Supported Self-Hosted Models
The following open-weight models have been tested and have dedicated per-model system prompts optimized for Aira's structured output format:
| Model | Parameters | License |
|---|---|---|
| Llama 3.3 70B | 70B | Llama Community License |
| Llama 4 Scout | 17B active (MoE) | Llama Community License |
| Llama 4 Maverick | 17B active (MoE) | Llama Community License |
| Mistral Large 3 | 41B active (MoE) | Apache 2.0 |
| Qwen 3.5 | 397B (MoE) | Apache 2.0 |
| DeepSeek V3.2 | 37B active (MoE) | MIT |
Other OpenAI-compatible models can still be registered as custom models but will use generic prompting.
vLLM Setup Example
vLLM is the recommended serving engine.
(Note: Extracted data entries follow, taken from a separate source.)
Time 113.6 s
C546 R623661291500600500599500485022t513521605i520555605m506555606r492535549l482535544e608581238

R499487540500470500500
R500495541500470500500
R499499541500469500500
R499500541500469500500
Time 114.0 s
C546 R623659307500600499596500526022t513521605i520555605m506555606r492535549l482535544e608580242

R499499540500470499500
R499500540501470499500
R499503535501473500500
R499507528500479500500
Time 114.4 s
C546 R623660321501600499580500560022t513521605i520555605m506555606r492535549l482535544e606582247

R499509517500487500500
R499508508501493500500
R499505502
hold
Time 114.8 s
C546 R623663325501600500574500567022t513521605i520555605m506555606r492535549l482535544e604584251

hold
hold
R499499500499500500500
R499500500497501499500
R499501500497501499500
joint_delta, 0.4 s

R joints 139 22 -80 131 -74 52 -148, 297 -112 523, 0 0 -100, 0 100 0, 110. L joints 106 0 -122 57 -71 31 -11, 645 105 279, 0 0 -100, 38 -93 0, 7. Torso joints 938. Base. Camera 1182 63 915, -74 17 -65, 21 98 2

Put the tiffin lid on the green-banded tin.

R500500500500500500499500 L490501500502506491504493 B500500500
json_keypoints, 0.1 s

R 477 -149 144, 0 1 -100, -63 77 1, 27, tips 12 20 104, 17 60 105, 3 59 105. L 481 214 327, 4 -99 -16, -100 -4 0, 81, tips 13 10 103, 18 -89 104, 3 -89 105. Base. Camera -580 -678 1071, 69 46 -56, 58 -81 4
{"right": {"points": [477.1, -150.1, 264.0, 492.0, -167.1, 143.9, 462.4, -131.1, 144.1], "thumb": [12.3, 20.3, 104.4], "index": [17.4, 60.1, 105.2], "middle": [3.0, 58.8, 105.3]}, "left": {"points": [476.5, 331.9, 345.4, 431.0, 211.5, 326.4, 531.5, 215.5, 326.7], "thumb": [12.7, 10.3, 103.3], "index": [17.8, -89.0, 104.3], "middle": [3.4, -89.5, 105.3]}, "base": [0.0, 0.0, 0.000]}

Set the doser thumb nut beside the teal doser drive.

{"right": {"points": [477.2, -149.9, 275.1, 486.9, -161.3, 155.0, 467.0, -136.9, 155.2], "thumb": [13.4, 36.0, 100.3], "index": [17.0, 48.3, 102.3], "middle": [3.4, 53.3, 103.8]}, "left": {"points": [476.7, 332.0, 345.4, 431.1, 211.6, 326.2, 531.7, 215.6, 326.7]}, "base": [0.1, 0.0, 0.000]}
It supports guided_json constrained decoding, which guarantees valid structured output from any model.
# Serve a model with vLLM
vllm serve meta-llama/Llama-4-Scout-17B-16E-Instruct \
--host 0.0.0.0 \
--port 8000 \
--tensor-parallel-size 4 \
--enable-auto-tool-choiceThen register it:
curl -X POST https://api.airaproof.com/api/v1/models/custom \
-H "Authorization: Bearer aira_live_xxxxx" \
-H "Content-Type: application/json" \
-d '{
"name": "Llama 4 Scout (vLLM)",
"model_id": "llama-4-scout",
"endpoint_url": "https://your-gpu-server:8000/v1/chat/completions",
"timeout_ms": 60000
}'When using constrained decoding, ensure your vLLM version supports guided_json (v0.6.0+). Older versions may fall back to unconstrained generation.